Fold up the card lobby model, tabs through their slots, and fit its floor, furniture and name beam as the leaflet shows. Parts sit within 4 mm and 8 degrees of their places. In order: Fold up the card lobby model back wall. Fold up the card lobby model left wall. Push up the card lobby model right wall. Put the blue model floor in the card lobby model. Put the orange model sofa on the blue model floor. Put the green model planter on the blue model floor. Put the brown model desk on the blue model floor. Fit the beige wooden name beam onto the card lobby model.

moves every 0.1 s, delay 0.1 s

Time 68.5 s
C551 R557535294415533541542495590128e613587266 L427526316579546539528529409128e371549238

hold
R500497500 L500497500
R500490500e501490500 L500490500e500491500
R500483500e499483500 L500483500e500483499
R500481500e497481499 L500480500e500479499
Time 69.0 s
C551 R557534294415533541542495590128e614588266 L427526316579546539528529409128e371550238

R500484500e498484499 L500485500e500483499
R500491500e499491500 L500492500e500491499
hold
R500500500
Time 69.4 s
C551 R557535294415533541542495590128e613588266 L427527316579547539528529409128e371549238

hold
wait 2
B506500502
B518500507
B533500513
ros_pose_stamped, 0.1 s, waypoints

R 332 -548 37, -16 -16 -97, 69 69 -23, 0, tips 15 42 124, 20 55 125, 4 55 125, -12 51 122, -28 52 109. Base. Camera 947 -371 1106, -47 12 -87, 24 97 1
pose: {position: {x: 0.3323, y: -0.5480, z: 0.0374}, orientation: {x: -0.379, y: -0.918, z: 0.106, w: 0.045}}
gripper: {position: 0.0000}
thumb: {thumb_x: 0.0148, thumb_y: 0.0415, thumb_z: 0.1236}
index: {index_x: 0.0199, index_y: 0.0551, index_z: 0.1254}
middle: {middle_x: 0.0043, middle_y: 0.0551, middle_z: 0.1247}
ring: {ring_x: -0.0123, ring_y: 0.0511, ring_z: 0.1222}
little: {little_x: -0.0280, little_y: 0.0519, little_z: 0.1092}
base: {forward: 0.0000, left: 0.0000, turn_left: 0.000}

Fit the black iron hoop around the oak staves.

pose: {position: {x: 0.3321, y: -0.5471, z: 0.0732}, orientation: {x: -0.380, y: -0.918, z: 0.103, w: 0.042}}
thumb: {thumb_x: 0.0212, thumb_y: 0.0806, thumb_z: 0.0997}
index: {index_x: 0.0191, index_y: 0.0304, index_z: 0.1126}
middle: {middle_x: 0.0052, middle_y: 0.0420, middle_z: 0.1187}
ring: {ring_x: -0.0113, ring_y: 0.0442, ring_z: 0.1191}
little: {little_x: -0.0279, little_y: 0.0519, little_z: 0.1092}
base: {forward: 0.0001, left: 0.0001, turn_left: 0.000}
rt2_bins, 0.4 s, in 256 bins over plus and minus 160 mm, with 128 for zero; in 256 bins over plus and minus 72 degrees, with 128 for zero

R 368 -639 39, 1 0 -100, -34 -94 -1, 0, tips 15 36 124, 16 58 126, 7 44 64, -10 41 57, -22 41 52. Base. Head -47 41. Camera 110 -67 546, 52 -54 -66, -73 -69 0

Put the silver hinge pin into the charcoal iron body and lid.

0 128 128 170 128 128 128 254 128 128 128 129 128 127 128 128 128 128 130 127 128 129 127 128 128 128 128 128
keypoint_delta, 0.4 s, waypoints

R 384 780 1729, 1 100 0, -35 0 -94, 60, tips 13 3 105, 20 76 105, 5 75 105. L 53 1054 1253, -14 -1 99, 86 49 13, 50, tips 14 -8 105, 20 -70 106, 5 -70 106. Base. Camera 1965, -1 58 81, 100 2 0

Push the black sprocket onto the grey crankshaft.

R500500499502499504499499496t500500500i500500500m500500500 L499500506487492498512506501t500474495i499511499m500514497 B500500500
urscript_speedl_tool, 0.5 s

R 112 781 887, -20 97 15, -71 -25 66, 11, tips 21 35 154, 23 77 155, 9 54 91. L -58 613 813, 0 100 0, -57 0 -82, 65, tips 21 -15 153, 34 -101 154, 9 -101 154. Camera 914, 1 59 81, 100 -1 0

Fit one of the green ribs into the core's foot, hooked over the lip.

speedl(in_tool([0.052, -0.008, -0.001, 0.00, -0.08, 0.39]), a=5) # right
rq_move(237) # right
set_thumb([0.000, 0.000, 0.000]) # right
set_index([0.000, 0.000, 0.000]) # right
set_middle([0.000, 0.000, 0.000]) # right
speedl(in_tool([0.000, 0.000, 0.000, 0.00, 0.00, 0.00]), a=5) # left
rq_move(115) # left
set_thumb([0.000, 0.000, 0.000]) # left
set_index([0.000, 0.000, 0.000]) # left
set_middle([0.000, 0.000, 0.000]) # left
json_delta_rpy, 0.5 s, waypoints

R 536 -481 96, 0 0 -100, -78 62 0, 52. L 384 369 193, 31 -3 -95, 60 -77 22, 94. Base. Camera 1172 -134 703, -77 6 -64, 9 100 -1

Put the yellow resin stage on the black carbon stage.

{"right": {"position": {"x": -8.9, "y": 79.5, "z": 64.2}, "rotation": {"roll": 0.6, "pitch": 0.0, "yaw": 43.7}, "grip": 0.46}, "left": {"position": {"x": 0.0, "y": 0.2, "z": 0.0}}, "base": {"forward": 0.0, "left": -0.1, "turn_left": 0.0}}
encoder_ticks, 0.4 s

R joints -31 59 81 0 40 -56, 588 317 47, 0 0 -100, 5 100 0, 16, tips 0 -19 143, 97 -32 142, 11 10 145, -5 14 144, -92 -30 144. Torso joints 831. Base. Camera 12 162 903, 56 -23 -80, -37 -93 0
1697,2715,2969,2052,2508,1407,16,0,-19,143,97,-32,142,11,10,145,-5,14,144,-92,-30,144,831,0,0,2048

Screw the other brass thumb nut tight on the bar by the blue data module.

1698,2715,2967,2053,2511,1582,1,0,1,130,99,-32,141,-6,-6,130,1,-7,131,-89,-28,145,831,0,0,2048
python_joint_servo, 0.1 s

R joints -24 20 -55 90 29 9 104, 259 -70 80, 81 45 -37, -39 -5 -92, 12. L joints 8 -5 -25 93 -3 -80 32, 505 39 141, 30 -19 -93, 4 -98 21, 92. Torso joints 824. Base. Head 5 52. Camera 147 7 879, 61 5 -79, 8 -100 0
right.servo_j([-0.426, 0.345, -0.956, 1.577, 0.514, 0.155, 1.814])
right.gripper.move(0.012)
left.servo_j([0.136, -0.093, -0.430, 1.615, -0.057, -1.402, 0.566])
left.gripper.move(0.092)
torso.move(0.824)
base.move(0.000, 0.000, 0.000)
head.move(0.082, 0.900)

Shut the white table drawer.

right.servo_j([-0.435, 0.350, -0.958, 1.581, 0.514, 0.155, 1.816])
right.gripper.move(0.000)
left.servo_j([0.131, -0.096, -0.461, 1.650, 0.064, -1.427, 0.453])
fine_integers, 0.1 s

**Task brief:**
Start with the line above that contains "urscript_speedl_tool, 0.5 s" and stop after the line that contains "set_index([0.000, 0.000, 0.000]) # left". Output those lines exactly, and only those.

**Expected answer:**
urscript_speedl_tool, 0.5 s

R 112 781 887, -20 97 15, -71 -25 66, 11, tips 21 35 154, 23 77 155, 9 54 91. L -58 613 813, 0 100 0, -57 0 -82, 65, tips 21 -15 153, 34 -101 154, 9 -101 154. Camera 914, 1 59 81, 100 -1 0

Fit one of the green ribs into the core's foot, hooked over the lip.

speedl(in_tool([0.052, -0.008, -0.001, 0.00, -0.08, 0.39]), a=5) # right
rq_move(237) # right
set_thumb([0.000, 0.000, 0.000]) # right
set_index([0.000, 0.000, 0.000]) # right
set_middle([0.000, 0.000, 0.000]) # right
speedl(in_tool([0.000, 0.000, 0.000, 0.00, 0.00, 0.00]), a=5) # left
rq_move(115) # left
set_thumb([0.000, 0.000, 0.000]) # left
set_index([0.000, 0.000, 0.000]) # left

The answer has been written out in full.